Esse é um dos vossos calcanhares de Aquiles: as pessoas vão muito ao Centro, mas não ficam por lá muitos dias.
O Centro, com as suas seis milhões de dormidas, está com uma média de apenas 1,8 noites de estada.
Este território também é sazonal?
Sofremos com o problema do País, que começa finalmente a esbater-se. Percebemos que há um alargamento da base da procura turística e um ligeiro aumento das dormidas. Agora temos o birdwatching, um produto de nicho que também ajuda a combater esses problemas, pois tem estadas médias na ordem das cinco noites. Mais do que a sazonalidade, preocupa-nos a litoralização da atividade turística – precisamos que o fluxo turístico se desloque para o Interior.
Como é que isso se faz?
Através das parcerias que estabelecemos com os nossos homólogos de Lisboa e Porto, mas também com outra estratégia, que o Centro iniciou em 2017 – parcerias de promoção conjunta com Espanha. Hoje, temos um plano em mercados como o alemão ou o chinês para promover o território em conjunto. Com a Estremadura espanhola, passámos a comunicar vinte sítios com chancela UNESCO, em vez de oito. Além de aumentarmos os recursos e o número dos produtos, estamos a focarmo-nos numa parceria em que o nosso Interior fica no coração das duas regiões, e assim deixa de ser o extremo e passa a ser o meio.
E as Aldeias do Xisto, que importância têm na promoção da região?
A 23 Aldeias do Xisto e as 12 Aldeias Históricas são dois produtos com um grau de maturidade significativa, completamente profissionalizados e que estão no mercado de forma ativa e dinâmica.
Neste ano vão ser o destino nacional convidado da Bolsa de Turismo de Lisboa (BTL). Que resultados espera?

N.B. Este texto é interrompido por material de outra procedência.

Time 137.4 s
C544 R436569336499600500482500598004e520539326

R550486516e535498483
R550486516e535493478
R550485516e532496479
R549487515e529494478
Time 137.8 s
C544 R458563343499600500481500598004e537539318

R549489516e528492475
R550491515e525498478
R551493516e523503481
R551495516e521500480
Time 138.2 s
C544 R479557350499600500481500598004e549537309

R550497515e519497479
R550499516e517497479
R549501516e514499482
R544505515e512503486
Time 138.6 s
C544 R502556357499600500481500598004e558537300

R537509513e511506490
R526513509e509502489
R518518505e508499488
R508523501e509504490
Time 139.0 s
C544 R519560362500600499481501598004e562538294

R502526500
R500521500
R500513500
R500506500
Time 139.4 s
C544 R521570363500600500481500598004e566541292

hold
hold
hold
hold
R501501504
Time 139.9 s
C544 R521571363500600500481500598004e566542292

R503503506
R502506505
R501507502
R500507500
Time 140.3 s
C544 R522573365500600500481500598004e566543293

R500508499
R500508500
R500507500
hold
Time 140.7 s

Não podemos escamotear que o convite teve que ver com os incêndios do ano passado. Mas também somos um dos três destinos nacionais que mais turistas portugueses capta, e a BTL é essencialmente uma montra para o turismo interno. Esperamos, por isso, atrair ainda mais pessoas para o nosso território e tirar partido das reuniões internacionais que vamos ter. Isto também vai servir para criarmos laços dentro do território, já que vão estar no nosso stand 30 empresas (10 das quais têm os seus custos suportados por nós, por se tratarem de pequenas e médias estruturas das zonas afetadas pelos incêndios).
Uma das vossas apostas de crescimento é o turismo militar. De que se trata?
É um produto que está a ser estruturado. A primeira parceria foi assinada com a Associação do Turismo Militar Português, liderada por Álvaro Covões, mais conhecido por organizar o festival Nos Alive. Consiste no aproveitamento das atuais infraestruturas, ativas ou desativadas, como são os casos de Almeida ou das Linhas de Torres. É um turismo mais ou menos emocional, associado a guerras e à atividade militar, que vai permitir a visitação turística desses locais.
Qual o limite para o Centro? Não corremos o risco de ele ficar sobrelotado?
Temos uma enorme capacidade de carga. Abrangemos 100 municípios, enquanto no Algarve são apenas 16. E só temos 55 mil camas, enquanto lá existem 250 mil. Ainda podemos crescer de forma consolidada nos nossos produtos premium, como natureza ou saúde e bem-estar. E ainda podemos crescer em receitas, porque temos um rendimento por quarto abaixo da média nacional.